Nick Pope, a former employee and UFO investigator for Britain's Ministry of Defense, said he "fully supports" the creation of the task force, which he believes will address some of the concerns that the Senate Intelligence Committee and the Senate Armed Services Committee have.
"UAP (Unidentified Aerial Phenomena) was a term we popularized at the UK Ministry of Defence in the Nineties, as part of a ‘rebranding’ of the UFO phenomenon, attempting to ditch the pop culture baggage that attached to the term 'UFO' and reframe the debate as the defense and national security issue that those of us studying the phenomenon knew it to be," Pope said. "Every government rightly wants to secure the territorial integrity of its airspace and ensure that all objects and phenomena in its airspace or in close proximity to its military assets are identified."
Fox News has also reached out to Aerospace Corporation with a request for comment on this story.
In speaking with the New York Times, Reid said he believes the government and the private sector may have retrieved materials from unidentified objects. “After looking into this, I came to the conclusion that there were reports — some were substantive, some not so substantive — that there were actual materials that the government and the private sector had in their possession,” Reid said in the interview.
Reid's comments are the latest from the former lawmaker.

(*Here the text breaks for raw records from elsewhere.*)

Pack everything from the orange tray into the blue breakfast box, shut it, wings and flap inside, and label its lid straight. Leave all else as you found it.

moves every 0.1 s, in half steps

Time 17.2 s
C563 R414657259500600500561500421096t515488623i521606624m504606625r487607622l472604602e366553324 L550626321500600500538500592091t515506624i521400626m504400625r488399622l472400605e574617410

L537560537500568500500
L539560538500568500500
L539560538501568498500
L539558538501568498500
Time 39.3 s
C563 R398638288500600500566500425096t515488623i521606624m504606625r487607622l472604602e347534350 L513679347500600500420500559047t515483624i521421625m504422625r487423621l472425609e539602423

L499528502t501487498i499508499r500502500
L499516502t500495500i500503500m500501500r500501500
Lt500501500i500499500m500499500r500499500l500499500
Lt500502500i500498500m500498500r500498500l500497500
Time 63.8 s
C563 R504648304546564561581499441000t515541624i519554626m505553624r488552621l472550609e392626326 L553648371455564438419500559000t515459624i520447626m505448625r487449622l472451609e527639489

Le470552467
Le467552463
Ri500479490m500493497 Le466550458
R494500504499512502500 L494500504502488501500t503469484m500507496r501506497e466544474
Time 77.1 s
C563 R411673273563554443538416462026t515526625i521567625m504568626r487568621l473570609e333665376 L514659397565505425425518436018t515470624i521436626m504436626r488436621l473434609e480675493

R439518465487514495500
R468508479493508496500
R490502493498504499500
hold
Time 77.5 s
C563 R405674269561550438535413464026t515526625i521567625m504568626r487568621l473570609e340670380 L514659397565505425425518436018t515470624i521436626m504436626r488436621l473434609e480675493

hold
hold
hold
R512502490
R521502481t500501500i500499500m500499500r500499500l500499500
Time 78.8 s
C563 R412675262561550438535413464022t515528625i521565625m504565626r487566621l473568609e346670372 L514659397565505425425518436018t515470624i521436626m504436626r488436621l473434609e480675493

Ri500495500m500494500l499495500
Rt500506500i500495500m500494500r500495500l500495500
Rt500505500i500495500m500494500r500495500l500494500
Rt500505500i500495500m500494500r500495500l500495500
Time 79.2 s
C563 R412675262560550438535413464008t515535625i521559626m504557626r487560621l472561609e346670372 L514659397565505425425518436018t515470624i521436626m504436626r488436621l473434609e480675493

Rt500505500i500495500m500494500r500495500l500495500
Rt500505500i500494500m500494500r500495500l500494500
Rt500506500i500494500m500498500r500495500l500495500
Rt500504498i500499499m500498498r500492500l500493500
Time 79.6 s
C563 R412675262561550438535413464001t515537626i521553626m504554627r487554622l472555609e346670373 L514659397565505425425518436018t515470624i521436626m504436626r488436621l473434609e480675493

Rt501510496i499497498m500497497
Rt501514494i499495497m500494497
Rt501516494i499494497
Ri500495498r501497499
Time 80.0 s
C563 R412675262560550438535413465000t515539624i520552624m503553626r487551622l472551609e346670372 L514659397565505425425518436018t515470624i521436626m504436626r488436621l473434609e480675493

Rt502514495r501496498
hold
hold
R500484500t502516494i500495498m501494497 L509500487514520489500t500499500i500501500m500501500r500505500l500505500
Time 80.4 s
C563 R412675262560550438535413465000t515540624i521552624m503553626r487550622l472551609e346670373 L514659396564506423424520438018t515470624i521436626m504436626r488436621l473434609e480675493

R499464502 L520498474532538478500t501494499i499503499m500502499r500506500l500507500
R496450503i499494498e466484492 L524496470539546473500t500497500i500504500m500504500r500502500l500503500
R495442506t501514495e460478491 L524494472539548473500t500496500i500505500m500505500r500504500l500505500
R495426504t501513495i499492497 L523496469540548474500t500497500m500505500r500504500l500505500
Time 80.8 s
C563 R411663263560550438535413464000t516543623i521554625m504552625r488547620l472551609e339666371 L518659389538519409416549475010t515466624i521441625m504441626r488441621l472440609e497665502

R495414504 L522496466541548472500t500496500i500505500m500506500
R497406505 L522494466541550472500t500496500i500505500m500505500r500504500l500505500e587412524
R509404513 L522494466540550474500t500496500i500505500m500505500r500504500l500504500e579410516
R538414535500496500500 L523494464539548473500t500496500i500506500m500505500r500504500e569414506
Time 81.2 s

In June 2019, he told Nevada's KNPR that he wished lawmakers would hold public hearings into what the military knows.
"They would be surprised how the American public would accept it," Reid said during the wide-ranging interview. "People from their individual states would accept it."
The former Nevada senator has also tweeted multiple times about the topic, including in April, when he said he was happy the Pentagon released three videos of "unidentified aerial phenomena", adding the "American people deserve to be informed."
In December 2017, Fox News reported that the Pentagon had secretly set up a program to investigate UFOs at the request of Reid.